The WESST Enterprise Center in Albuquerque recently launched a new Creative Practice, Innovation and Enterprise Program designed to help creative individuals develop the skills and resources they need to turn their endeavors into profitable and sustainable business activities. Funding for the program, dubbed Creative P.I.E., came from an $85,000 grant from the Mayor’s Prize for Entrepreneurship.
According to WESST, Creative PIE will offer customized workshops, quarterly peer networking events, and individual mentoring and consultation to creative entrepreneurs. A four-part workshop, for example, will begin this month to help artists and craft makers launch online business through the Etsy global marketplace. An upcoming “legal clinic” — hosted by WESST in collaboration with New Mexico Lawyers for the Arts — will answer questions about copyrights, intellectual property and other issues while providing one-on-one consultations.

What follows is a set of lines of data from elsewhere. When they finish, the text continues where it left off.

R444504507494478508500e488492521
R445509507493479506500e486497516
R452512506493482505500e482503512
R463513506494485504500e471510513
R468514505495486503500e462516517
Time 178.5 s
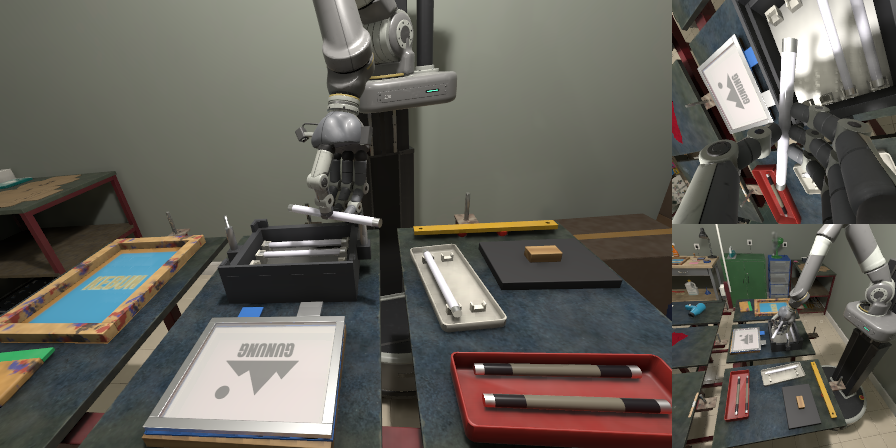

From the Albuquerque Journal:
New Mexico is part of a growing national and international focus on creative industries. According to a report last year from the U.S. Commerce Department, the creative economy accounted for about $700 billion of the U.S. gross domestic product as of 2012, providing about 4.7 million jobs.
And those estimates may have been conservative as the Commerce Department is still defining what falls under the rubric of creative industry, said Alice Loy, cofounder of Albuquerque’s Creative Startups business accelerator.
“The Commerce Department used a rather narrow definition for the report,” Loy said. “Among others, they didn’t include software engineers who work for music companies. Many people think big corporations like Disney or Adobe are technology firms, but those companies really fall much more within the creative industries.”
Worldwide, about 30 million people worked in the creative economy as of 2013, contributing about $2.25 trillion in revenue, or about 3 percent of global GDP, according to a new report from the United Nations Educational, Scientific and Cultural Organization. For comparison, the global telecommunications industry contributed about $1.57 trillion in revenue in 2013.